Aktuelle Neurologie 2007; 34 - P472
DOI: 10.1055/s-2007-987743

Bewegungscharakteristika der Handschrift bei Schreibkrampf: Effekte der Aufgabe und des Dystonietyps

A Schneider 1, B Baur 1, W Fürholzer 1, C Marquardt 1, J Hermsdörfer 1
  • 1München

Die kinematischen und dynamischen Charakteristika der Schreibbewegung von Patienten mit Schreibkrampf sind nur wenig untersucht. Insbesondere sind detaillierte Analysen der Abhängigkeit der Schreibleistung von dem zu schreibenden Textmaterial und von der spezifischen Symptomatik (simpler versus dystoner Schreibkrampf) wünschenswert. Diese Informationen können wichtige Hinweise für die Therapie liefern.

In der hier vorgestellten Studie wurden 15 Patienten mit dystonem Schreibkrampf, 10 Patienten mit simplem Schreibkrampf und 15 Kontrollpersonen untersucht. Die Schreibbewegungen wurden mit einem graphischen Tablett registriert und hinsichtlich der kinematischen Charakteristika sowie der Griffkraft am Schreibstift analysiert (Software CS). Die Komplexität des Textmaterials steigerte sich von Kringeln, über Doppelt-LLs und einem Testsatz zu frei geschriebenem Text.

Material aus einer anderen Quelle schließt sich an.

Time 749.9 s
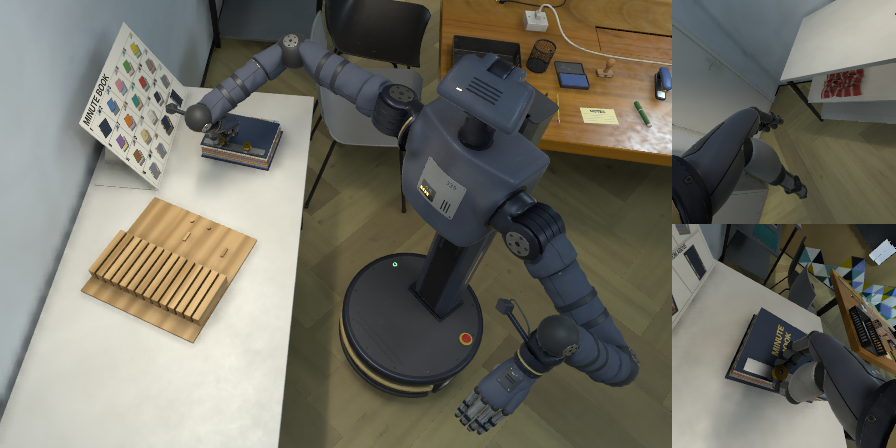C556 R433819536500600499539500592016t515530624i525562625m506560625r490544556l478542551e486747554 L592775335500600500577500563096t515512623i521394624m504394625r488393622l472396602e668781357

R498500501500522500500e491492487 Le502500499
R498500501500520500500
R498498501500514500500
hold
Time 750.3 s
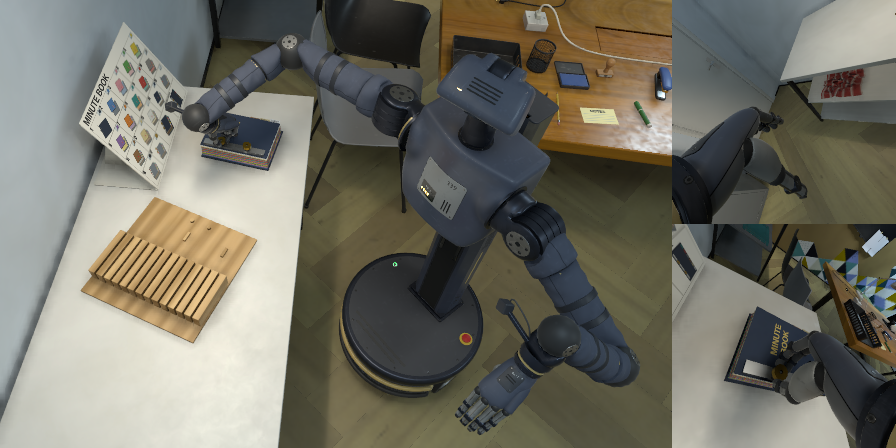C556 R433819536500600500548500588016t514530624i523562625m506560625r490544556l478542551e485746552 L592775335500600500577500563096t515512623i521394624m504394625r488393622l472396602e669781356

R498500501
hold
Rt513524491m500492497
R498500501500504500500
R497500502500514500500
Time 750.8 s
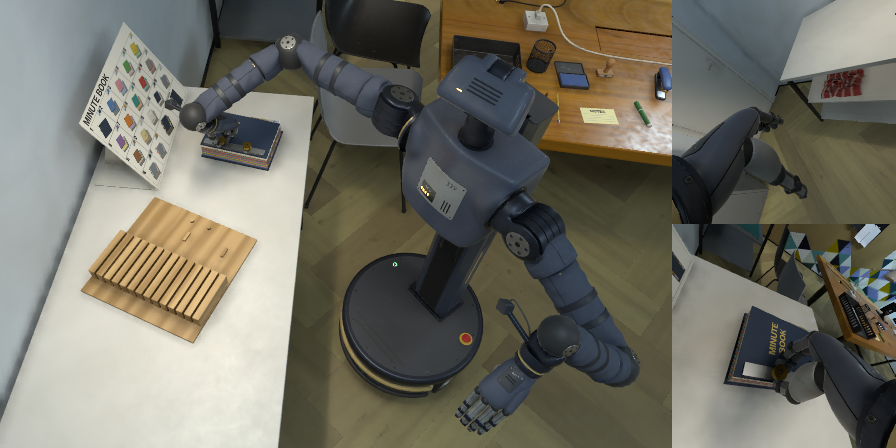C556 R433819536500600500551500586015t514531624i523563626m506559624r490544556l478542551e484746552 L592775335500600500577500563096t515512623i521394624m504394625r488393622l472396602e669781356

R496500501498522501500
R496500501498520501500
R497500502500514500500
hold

Die wichtigsten Befunde lassen sich folgendermaßen zusammenfassen: Beide Patientengruppen mit Schreibkrampf waren in wesentlichen Charakteristika der Schreibbewegung im Vergleich zu normalen Schreibern gestört. Die Griffkraft am Stift, die in diesem Projekt erstmalig registriert werden konnte, erwies sich dabei als ein hochsensitiver Parameter. Die beiden Patientengruppen waren relativ ähnlich, mit leichten Vorteilen in der Kinematik bei Patienten mit selektiver Schreibstörung. Die Effekte der Aufgaben waren gering. Bemerkenswerterweise fanden sich in beiden Gruppen Patienten mit normaler Schreibkinematik und normaler Griffkraft.

Die Analyse konnte in den meisten Fällen präzise zwischen Patienten mit Schreibkrampf und gesunden Schreibern unterscheiden. Die Griffkraft am Stift erwies sich hierbei als sensitiver Parameter, entsprechend der hypertonen Hauptsymptomatik bei Schreibkrampf.

Nicht desto Trotz konnten manche Patienten kinematische und/oder dynamische Aspekte der Schreibstörungen kompensieren. Dabei kam es allerdings in fast allen Fällen zu Schmerzen. Der Befund vergleichbarer Defizite unabhängig von der Art des Textmaterials deutet darauf hin, dass hinsichtlich der Vulnerabilität für Schreibkrampf alle Aufgaben einem gemeinsamen Aufgabenkomplex (d.h. z.B. auch Kringel gehören zum Schreiben) zuzuordnen sind. Therapieansätze sind daher außerhalb dieses Komplexes zu suchen (z.B. Einsatz proximaler Gelenke).

Gefördert durch die Deutsche Forschungsgemeinschaft DFG.